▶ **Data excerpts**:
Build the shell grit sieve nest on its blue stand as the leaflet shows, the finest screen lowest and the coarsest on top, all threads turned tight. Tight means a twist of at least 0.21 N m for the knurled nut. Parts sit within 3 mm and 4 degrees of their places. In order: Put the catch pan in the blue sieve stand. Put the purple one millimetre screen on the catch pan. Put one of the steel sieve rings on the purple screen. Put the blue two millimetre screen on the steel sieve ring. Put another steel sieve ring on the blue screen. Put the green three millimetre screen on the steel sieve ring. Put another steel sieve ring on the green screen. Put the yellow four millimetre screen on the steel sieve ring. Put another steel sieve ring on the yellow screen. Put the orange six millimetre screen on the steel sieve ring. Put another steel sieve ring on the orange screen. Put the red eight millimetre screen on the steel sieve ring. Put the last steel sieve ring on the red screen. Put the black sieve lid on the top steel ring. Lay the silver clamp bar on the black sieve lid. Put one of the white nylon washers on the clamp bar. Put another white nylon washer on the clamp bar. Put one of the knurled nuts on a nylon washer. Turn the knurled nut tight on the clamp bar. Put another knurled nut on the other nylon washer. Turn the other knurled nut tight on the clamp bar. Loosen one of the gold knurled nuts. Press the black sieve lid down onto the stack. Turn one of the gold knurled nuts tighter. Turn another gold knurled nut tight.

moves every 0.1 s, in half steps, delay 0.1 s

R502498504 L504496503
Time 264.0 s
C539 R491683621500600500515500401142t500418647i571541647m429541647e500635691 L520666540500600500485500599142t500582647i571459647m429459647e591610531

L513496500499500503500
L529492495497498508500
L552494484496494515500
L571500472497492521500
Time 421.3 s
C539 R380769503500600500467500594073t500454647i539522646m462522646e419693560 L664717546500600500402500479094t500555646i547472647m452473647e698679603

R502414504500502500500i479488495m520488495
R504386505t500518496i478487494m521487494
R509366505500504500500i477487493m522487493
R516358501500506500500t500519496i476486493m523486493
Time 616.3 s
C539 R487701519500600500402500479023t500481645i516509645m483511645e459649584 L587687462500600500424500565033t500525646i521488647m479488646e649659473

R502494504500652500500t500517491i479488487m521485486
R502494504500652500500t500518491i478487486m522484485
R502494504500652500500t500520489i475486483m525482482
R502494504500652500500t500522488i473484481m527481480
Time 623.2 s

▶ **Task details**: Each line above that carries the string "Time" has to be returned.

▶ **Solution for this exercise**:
Time 264.0 s
Time 421.3 s
Time 616.3 s
Time 623.2 s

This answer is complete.